Please post back and give better clues as to what the image issue is... I think you'll find you'll get better responses that way.

texas*princess 09-09-2007 12:11 PM

Quote:

Originally Posted by kathykd2005 (Post 1515753)
Texas*Princess was being sarcastic. No, that is not the "way it goes in US sororities," at least not with reference to their core principles. If you visit www.npcwomen.org, you will see that what many of these US sororities are really about. There are also NPHC sororities (different from NPC), and other independent sororities throughout the US.

right on

I guess sarcasm doesn't exist in Germany

kathykd2005 09-09-2007 12:16 PM

Quote:

Originally Posted by texas*princess (Post 1515766)
right on

I guess sarcasm doesn't exist in Germany

Not to be mean to her, but a lot of times, sarcasm really does get "lost in translation." I know that when I translate from French to English it is sometimes difficult to understand the true meaning of what is being said; the subtle nuances don't go through, and you can't "read between the lines." I'm just trying to figure out if she is here to really learn information about American sororities, or if she is here to proliferate stereotypes... Sorry for the hijack!

SWTXBelle 09-09-2007 12:19 PM

It's tough to recommend much without more details, but it may be the best way to tackle the issue is to have a meeting/workshop on the issue for the whole chapter. That way, the two who are the problem don't feel singled out. If their problem is one of education, then the workshop should help. If not, well, then you may have to tackle it with the two individuals. Again, without details we are all kinda taking stabs in the dark.

SydneyK 09-09-2007 02:26 PM

Quote:

Originally Posted by SigmaTri2008 (Post 1515682)
Hypothetically speaking..

Say there was a chapter of a sorority who had 2 women who's image standards were extremely low. So low, that they are having a negative impact. These two women should never have been voted into the sorority, but they were anyway due to drama.

Are you sure the negative impact is because of the image problem, and not because of the perception that the women were extended bids only because of drama?
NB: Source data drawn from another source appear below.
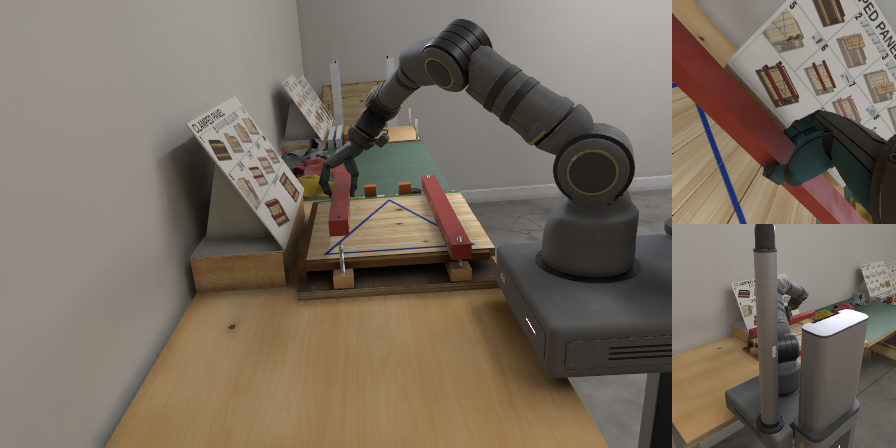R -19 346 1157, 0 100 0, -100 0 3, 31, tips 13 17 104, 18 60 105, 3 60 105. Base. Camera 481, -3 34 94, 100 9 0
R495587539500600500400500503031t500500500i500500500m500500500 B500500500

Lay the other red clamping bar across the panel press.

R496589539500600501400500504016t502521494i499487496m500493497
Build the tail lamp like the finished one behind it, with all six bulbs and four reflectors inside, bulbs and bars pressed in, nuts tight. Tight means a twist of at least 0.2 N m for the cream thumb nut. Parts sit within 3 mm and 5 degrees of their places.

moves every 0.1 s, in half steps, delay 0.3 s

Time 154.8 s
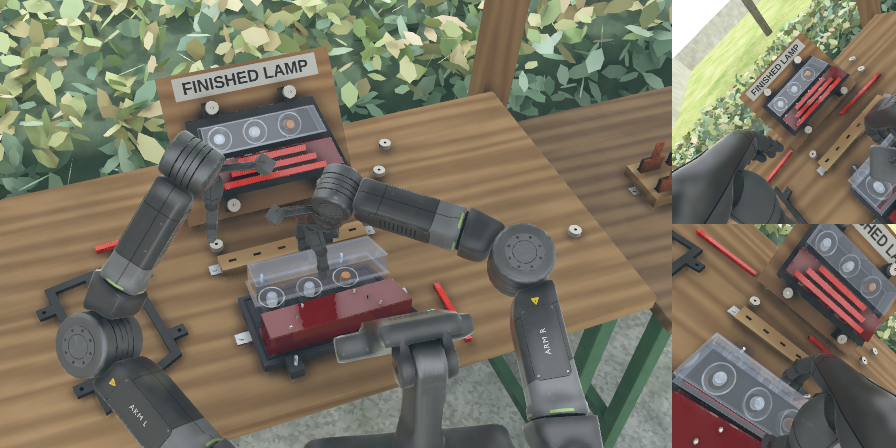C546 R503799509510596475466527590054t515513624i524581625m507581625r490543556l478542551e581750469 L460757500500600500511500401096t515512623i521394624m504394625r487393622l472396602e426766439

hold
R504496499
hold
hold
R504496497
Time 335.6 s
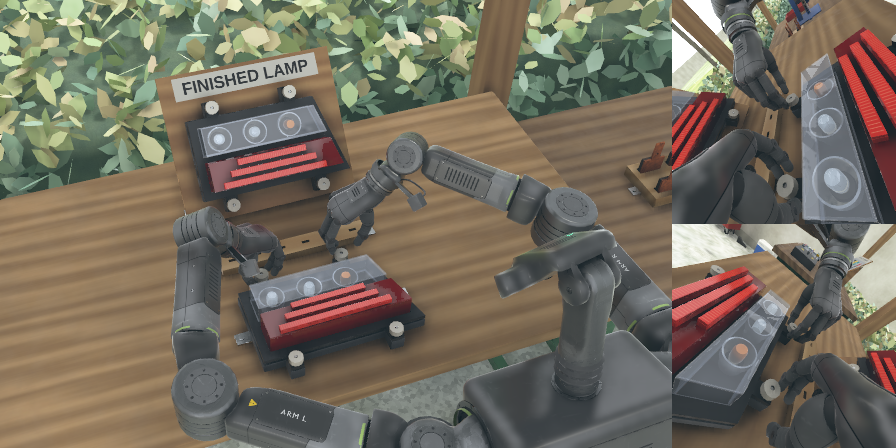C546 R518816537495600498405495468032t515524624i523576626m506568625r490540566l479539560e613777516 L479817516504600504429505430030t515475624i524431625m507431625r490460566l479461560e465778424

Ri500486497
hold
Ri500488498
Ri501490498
Do the women you're referring to (hypothetically) know that their sisters think "they should never have been voted into the sorority"? If so, I'd suspect the negativity might be stemming from that instead of their "low image standards" (whatever that means).
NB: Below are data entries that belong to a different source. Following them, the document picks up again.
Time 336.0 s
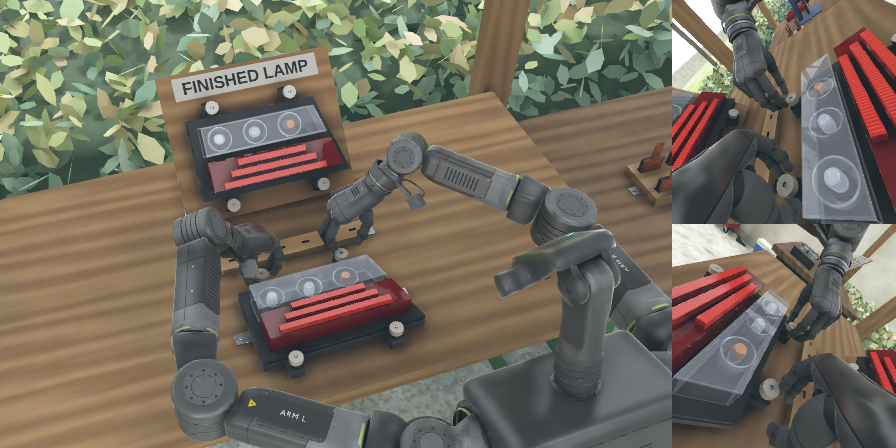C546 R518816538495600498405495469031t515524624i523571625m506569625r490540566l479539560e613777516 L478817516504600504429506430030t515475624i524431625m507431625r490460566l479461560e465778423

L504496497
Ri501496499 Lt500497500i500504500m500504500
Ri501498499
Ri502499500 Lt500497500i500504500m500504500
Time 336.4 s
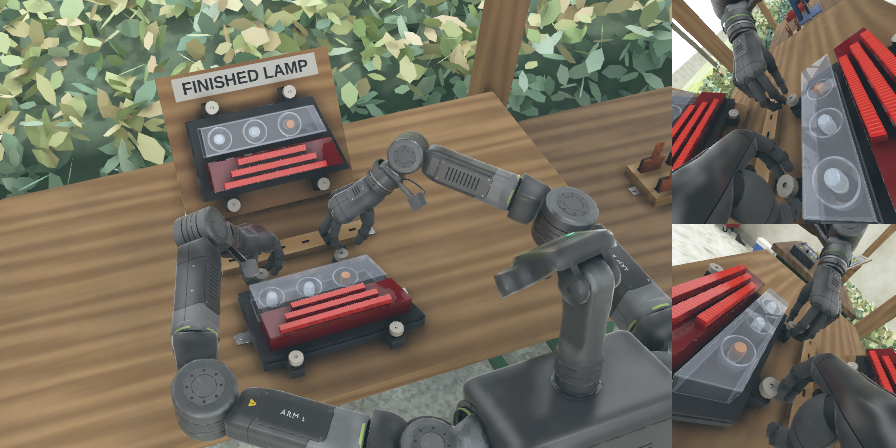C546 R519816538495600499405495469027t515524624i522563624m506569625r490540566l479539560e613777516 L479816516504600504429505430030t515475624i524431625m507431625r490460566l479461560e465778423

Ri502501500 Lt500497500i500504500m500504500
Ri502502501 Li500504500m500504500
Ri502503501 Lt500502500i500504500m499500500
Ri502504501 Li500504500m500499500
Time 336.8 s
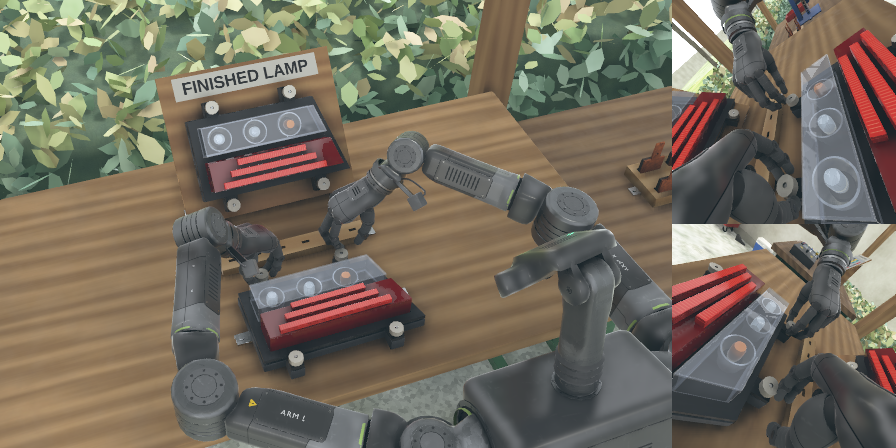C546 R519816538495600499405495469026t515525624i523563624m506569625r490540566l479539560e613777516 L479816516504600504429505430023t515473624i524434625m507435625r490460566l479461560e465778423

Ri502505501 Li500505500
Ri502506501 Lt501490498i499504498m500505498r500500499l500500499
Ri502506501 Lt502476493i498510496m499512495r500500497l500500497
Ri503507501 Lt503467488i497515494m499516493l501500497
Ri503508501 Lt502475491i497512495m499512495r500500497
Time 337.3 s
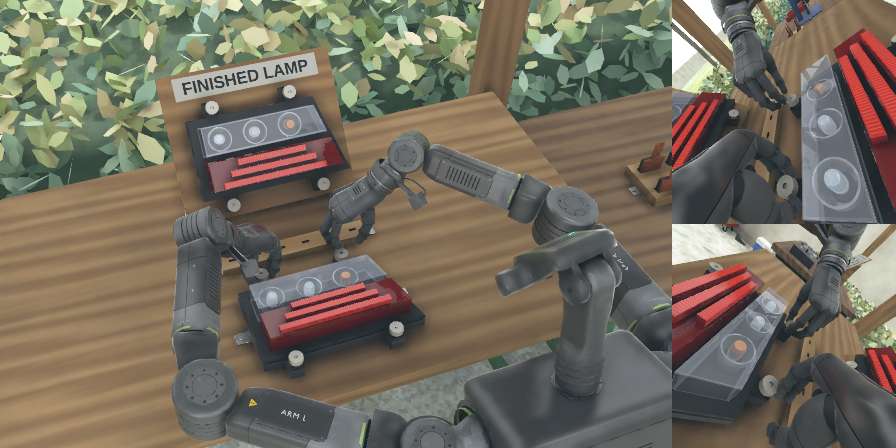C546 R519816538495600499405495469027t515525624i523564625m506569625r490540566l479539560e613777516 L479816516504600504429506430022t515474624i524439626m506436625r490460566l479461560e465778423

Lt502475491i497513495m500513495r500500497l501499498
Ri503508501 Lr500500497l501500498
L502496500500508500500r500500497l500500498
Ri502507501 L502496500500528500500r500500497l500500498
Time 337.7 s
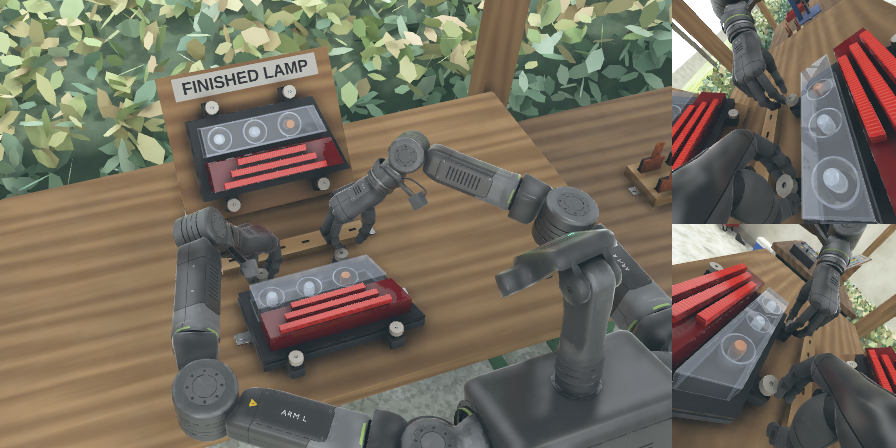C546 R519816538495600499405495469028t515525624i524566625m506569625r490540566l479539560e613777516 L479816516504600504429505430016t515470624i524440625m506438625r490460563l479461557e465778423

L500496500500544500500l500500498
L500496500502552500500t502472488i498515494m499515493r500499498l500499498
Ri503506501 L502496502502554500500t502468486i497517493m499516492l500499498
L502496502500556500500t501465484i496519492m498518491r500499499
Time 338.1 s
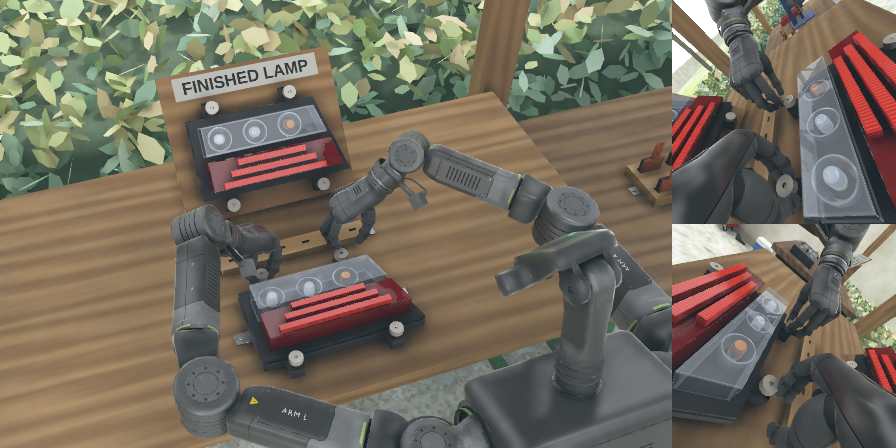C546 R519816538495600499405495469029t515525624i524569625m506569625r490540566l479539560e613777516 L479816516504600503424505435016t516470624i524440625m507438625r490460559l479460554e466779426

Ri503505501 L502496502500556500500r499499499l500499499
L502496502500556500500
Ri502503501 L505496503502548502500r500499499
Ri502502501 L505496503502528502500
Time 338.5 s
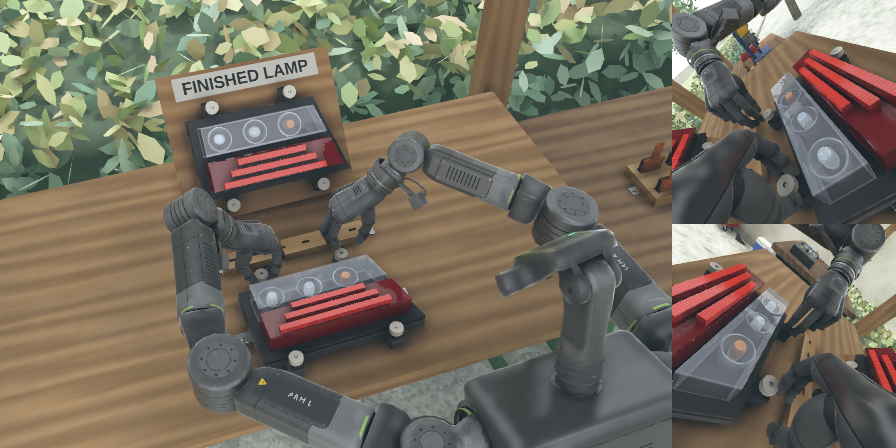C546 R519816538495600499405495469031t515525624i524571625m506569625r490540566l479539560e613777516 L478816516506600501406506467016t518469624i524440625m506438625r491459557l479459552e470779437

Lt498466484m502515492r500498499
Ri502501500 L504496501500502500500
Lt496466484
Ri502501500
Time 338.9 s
At least, I know if my sisters said, "We should never have voted in Sydney; damn drama, anyway!" I'd probably have had a pretty negative impact on my sorority. :(

adpiucf 09-09-2007 02:29 PM

I think you should approach with an all-chapter workshop or series of workshops that discuss self-respect, serving as a PR ambassador for the chapter, nutrition and fitness, and celebrating diversity. After these workshops, adopt these ideas into your chapter bylaws so they can be enforced.
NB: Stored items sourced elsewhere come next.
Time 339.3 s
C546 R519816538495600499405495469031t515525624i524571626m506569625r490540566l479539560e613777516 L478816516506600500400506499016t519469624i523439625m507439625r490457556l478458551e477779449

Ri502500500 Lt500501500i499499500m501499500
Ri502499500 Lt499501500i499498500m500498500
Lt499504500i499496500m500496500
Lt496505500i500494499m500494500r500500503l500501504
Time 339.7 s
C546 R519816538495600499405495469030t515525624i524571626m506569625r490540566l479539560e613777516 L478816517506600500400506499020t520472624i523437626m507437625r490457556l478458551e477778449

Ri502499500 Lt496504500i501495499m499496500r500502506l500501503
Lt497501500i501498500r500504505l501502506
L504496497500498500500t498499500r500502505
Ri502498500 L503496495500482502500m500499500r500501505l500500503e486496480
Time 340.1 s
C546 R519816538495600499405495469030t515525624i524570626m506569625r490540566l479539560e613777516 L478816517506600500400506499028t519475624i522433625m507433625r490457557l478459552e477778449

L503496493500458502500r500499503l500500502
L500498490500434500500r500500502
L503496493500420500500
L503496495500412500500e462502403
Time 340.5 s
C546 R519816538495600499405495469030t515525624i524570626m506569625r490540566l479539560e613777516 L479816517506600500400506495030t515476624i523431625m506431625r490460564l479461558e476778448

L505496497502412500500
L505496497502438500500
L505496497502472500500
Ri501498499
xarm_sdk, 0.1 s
I PM'd you with some ideas.

kathykd2005 09-09-2007 02:29 PM

Quote:

Originally Posted by SydneyK (Post 1515832)
Are you sure the negative impact is because of the image problem, and not because of the perception that the women were extended bids only because of drama?

Do the women you're referring to (hypothetically) know that their sisters think "they should never have been voted into the sorority"? If so, I'd suspect the negativity might be stemming from that instead of their "low image standards" (whatever that means).

At least, I know if my sisters said, "We should never have voted in Sydney; damn drama, anyway!" I'd probably have had a pretty negative impact on my sorority. :(

Yep, I probably would have, too. Unfortunately, I've known of cases where this happened. Those individuals either ended up leaving their GLO, or causing problems within the house so much that they were asked to leave. No one should ever KNOW about "drama" regarding whether or not they should have gotten into the house. That is part of MS, and should stay there.